In 2000, Fr. Marchosky came to Veneta, Oregon, to help the SSPX in what would become a full-fledged priory. He assisted however he could until he was forced due to poor health to be taken in by several families in the area. This is his story.

The great, and therefore insufficiently appreciated, Midwestern Catholic fiction writer J. F. Powers once said:

I write about priests for reasons of irony and comedy and philosophy. They officially are committed to both worlds in a way that most people officially are not. This makes for stronger beer... So I just start with a priest, with a man with one foot in each world.

A literary critic also said of the clerical world of which Powers wrote from the 40's to the 80's of the last century: "Vatican II undid that world."

Well, the vicissitudes of Church history may have undone the storyteller's world, but they did not prevail over the firm rock and robust foundation of the Catholic faith and formation of the late Fr.
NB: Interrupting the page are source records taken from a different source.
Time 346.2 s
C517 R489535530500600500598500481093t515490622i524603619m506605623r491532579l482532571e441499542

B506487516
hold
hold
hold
Harry Hassan Marchosky (born Panama City, December 8, 1923; died Veneta, Oregon, December 11, 2007). So too, he never lost his sense of "irony and comedy and philosophy" as a priest worthy of any of the efforts of the literati. The present priestly writer hopes that in these few short paragraphs the reader will lay hold of something of this dear and unforgettable servant of the Catholic altar, and so be moved to pray for his soul marked forever with the character of the Great High Priest, and to thank the Good God for having given the Church Militant so accessible a mediator and so valiant a soldier.
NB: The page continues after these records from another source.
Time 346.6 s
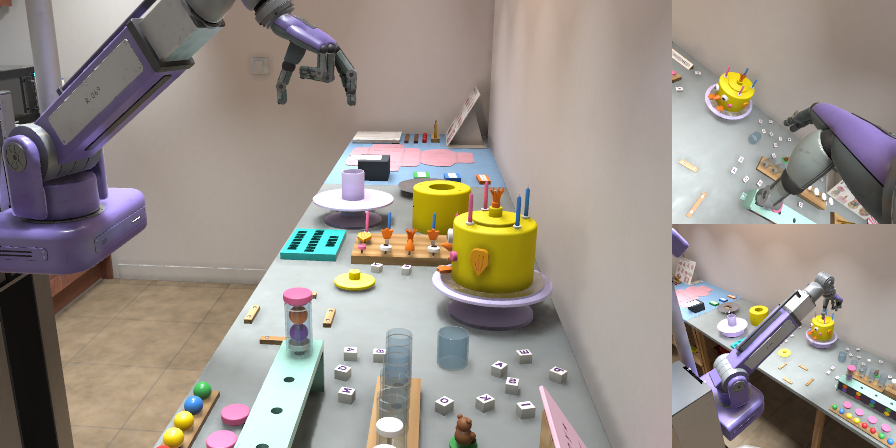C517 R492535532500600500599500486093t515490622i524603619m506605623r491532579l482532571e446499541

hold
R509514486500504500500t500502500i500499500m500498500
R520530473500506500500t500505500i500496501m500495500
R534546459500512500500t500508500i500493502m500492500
I knew of Fr. Marchosky from my teenage years as one of the priests in the Los Angeles area who celebrated the traditional Mass. I did not come to know him personally until I myself had been ordained a priest of St. Michael's Abbey of the Norbertine Fathers in Orange County. Father lived less than a mile down the road from us at his brother Reuben's little ranch with its hacienda and citrus groves. Father in fact lived in a "trailer" (actually a converted container car) on the property down the hill from the big house. Every morning he came to say Holy Mass at the abbey; often enough he walked the distance. Little by little I came to know him with his wide and enthusiastic desires for everything that was true and good and beautiful in the realms of nature and of grace.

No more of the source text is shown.